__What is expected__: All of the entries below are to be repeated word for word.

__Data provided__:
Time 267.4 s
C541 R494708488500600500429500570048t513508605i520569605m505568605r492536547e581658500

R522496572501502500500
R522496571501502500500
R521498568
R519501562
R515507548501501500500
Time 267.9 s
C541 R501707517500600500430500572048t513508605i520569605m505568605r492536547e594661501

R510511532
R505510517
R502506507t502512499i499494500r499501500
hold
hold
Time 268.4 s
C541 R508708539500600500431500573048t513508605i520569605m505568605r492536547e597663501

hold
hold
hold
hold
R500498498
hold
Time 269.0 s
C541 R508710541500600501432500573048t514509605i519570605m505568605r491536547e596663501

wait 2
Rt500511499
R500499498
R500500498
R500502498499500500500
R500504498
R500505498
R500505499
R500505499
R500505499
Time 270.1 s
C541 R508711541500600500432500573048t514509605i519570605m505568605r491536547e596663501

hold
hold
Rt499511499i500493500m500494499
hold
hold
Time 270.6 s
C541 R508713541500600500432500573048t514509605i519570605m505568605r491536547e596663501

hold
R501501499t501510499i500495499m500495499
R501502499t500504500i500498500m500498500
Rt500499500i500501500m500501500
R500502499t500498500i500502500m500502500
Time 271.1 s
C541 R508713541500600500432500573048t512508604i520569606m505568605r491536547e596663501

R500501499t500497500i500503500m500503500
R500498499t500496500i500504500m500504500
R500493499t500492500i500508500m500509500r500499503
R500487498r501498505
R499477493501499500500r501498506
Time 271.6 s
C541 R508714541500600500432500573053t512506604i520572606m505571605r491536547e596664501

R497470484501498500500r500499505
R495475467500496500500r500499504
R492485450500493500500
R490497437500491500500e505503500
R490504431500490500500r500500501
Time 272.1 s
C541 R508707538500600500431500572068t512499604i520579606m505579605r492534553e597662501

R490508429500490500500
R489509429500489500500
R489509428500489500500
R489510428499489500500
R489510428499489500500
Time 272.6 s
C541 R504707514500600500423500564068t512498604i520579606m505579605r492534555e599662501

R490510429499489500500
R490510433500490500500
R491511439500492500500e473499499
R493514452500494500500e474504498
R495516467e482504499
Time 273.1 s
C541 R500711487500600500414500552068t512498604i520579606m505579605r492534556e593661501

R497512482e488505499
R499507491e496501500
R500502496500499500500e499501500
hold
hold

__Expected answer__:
Time 267.4 s
C541 R494708488500600500429500570048t513508605i520569605m505568605r492536547e581658500

R522496572501502500500
R522496571501502500500
R521498568
R519501562
R515507548501501500500
Time 267.9 s
C541 R501707517500600500430500572048t513508605i520569605m505568605r492536547e594661501

R510511532
R505510517
R502506507t502512499i499494500r499501500
hold
hold
Time 268.4 s
C541 R508708539500600500431500573048t513508605i520569605m505568605r492536547e597663501

hold
hold
hold
hold
R500498498
hold
Time 269.0 s
C541 R508710541500600501432500573048t514509605i519570605m505568605r491536547e596663501

wait 2
Rt500511499
R500499498
R500500498
R500502498499500500500
R500504498
R500505498
R500505499
R500505499
R500505499
Time 270.1 s
C541 R508711541500600500432500573048t514509605i519570605m505568605r491536547e596663501

hold
hold
Rt499511499i500493500m500494499
hold
hold
Time 270.6 s
C541 R508713541500600500432500573048t514509605i519570605m505568605r491536547e596663501

hold
R501501499t501510499i500495499m500495499
R501502499t500504500i500498500m500498500
Rt500499500i500501500m500501500
R500502499t500498500i500502500m500502500
Time 271.1 s
C541 R508713541500600500432500573048t512508604i520569606m505568605r491536547e596663501

R500501499t500497500i500503500m500503500
R500498499t500496500i500504500m500504500
R500493499t500492500i500508500m500509500r500499503
R500487498r501498505
R499477493501499500500r501498506
Time 271.6 s
C541 R508714541500600500432500573053t512506604i520572606m505571605r491536547e596664501

R497470484501498500500r500499505
R495475467500496500500r500499504
R492485450500493500500
R490497437500491500500e505503500
R490504431500490500500r500500501
Time 272.1 s
C541 R508707538500600500431500572068t512499604i520579606m505579605r492534553e597662501

R490508429500490500500
R489509429500489500500
R489509428500489500500
R489510428499489500500
R489510428499489500500
Time 272.6 s
C541 R504707514500600500423500564068t512498604i520579606m505579605r492534555e599662501

R490510429499489500500
R490510433500490500500
R491511439500492500500e473499499
R493514452500494500500e474504498
R495516467e482504499
Time 273.1 s
C541 R500711487500600500414500552068t512498604i520579606m505579605r492534556e593661501

R497512482e488505499
R499507491e496501500
R500502496500499500500e499501500
hold
hold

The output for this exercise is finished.